'Our lives are different to anyone else's. That's the exciting thing. Nobody in the universe can do what we're doing.'
Corporal Thomas Felguard opened fire on the advancing troops. With a sickening scream his pulse rifle unleashed a salvo of energy bolts. He was hiding behind a small cluster of rocks along with a handful of others from the 4th Dunedain, his regiment.
His pulsed energy deflection helmet, or 'Drachy' as they were known, registered that their allies in the 12th Dragoons had been decimated. He had feared that they wouldn't hold out - the Philippino 25th Peninsulas were far too strong for them. He'd known some good people in the 12th...
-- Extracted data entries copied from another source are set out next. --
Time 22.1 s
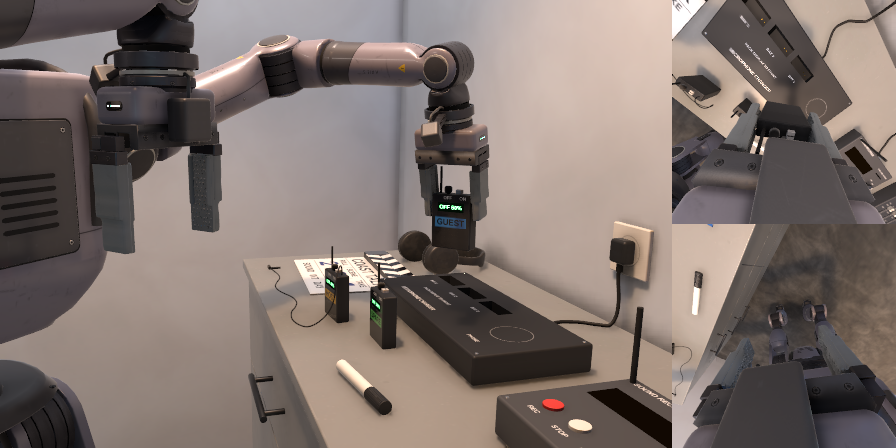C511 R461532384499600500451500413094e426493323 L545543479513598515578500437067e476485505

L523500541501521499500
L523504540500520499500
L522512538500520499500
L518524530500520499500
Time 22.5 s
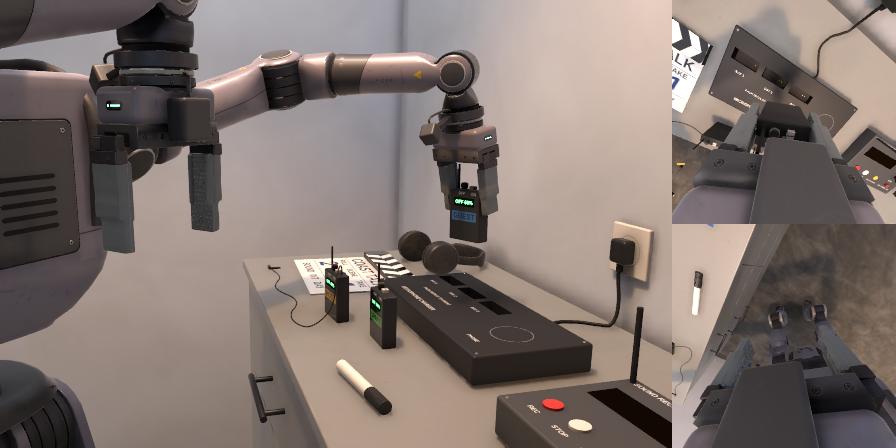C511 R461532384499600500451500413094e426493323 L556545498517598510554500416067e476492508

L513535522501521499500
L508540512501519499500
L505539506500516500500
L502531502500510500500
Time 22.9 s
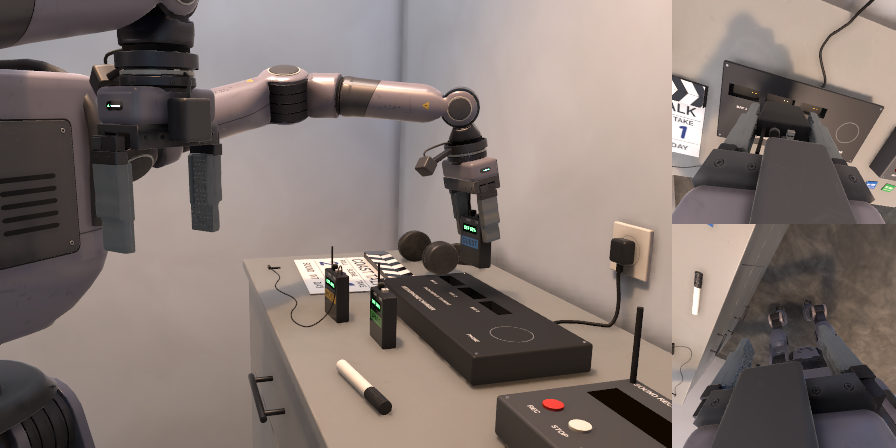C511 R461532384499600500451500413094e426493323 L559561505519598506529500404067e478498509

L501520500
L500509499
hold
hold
Felguard fired again and ran to new cover behind a small ridge: this part of Australia was rocky and desolate, a hell of a place to fight in. His helmet viewscreen informed him that he'd scored a solid hit with the last burst, causing severe tissue damage, internal bleeding, and a 69% possibility of serious spinal injury. The reams of information about the injured man flew up the screen almost as a blur. He'd set the data-flow rate to maximum himself: he didn't want to know.
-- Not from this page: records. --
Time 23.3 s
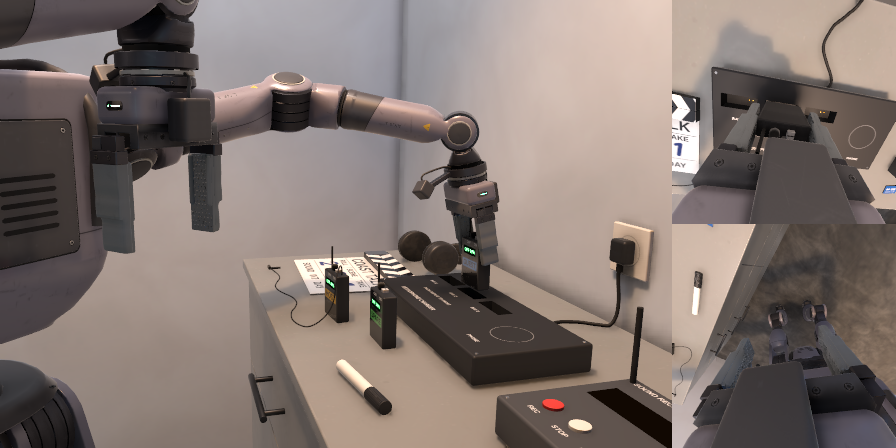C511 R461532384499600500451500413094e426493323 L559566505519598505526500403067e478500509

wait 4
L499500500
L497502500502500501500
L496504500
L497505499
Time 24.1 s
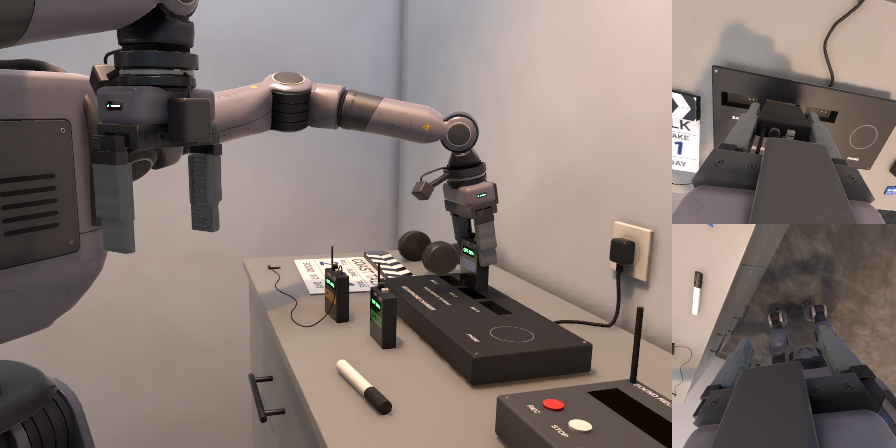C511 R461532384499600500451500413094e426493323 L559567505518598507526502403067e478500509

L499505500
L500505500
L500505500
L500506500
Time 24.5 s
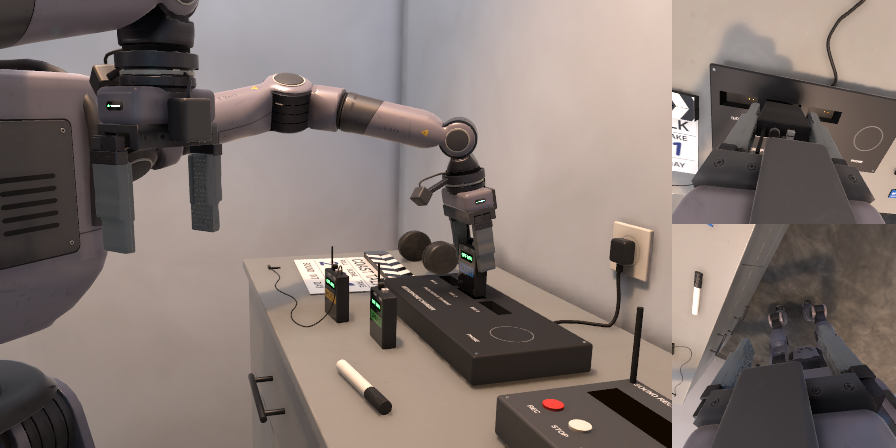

He hated that level of detail. It had nearly made him sick the first time he had gone into battle. The fact that he had caused such pain and misery. But - as he kept telling himself - it was either them or him.
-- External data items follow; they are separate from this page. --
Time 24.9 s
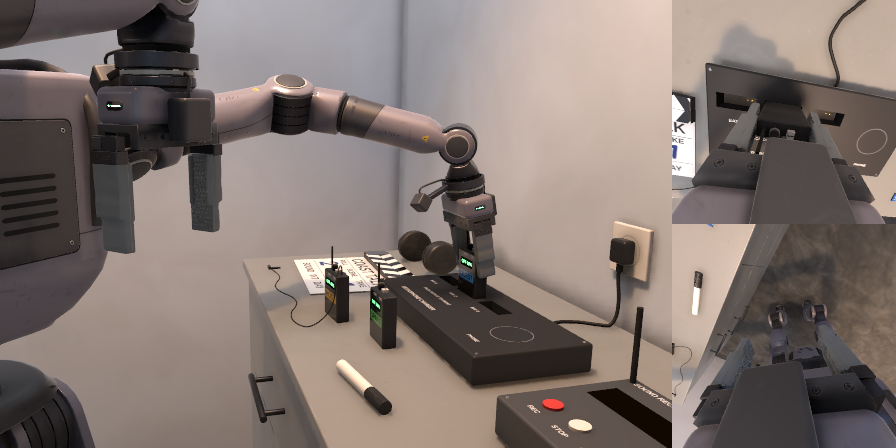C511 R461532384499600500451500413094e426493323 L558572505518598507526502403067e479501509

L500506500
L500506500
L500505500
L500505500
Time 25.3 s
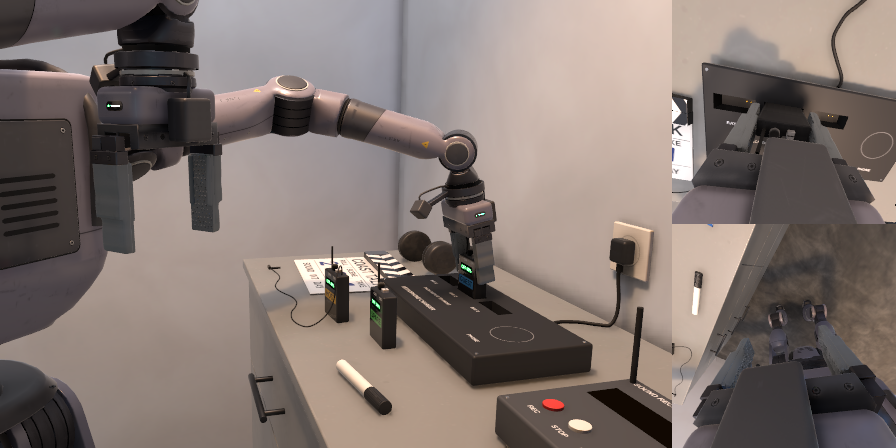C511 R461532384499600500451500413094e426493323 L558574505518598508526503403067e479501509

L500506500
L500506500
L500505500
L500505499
It disturbed him that so many took pleasure from knowledge of the carnage they inflicted. He tried to keep out of circles like that. But it was getting more difficult. He was a conscript - hell, nearly everyone was a conscript these days. But many were now receiving the Minister for Justice's 'alterations'. They became better killers, and worse human beings.
When Corporal Thomas Felguard had joined the 4th Dunedin's regiment three years earlier, Minister Greel had suggested that he could turn the war in their favour by making his soldiers 'better equipped for battle'. Roughly translated, Felguard thought, he wanted to turn them into mindless killing machines.
Of course, things like this had happened before since the technology had existed, with disastrous consequences. But people rarely learned from their mistakes.
'Fall back,' screeched Felguard's senior officer over the helmet interlink. Great, he thought.
The infantry units of the 4th Dunedin drew back through the desert to their safely guarded Wyvern-class APC skimmers. The Wyverns were double length carriers with no visible windows, broad enough to take the soldiers' ammunition and other supplies. They were already hovering above the ground ready for departure.
Felguard got in through the rear access hatch. In the back were two rows of black seats each against a side wall, each row capable of holding ten soldiers. The compartment itself was well lit by a striplights. He strapped himself in alongside the dejected survivors in their green and grey combat gear, still wearing their helmets and clutching their weapons.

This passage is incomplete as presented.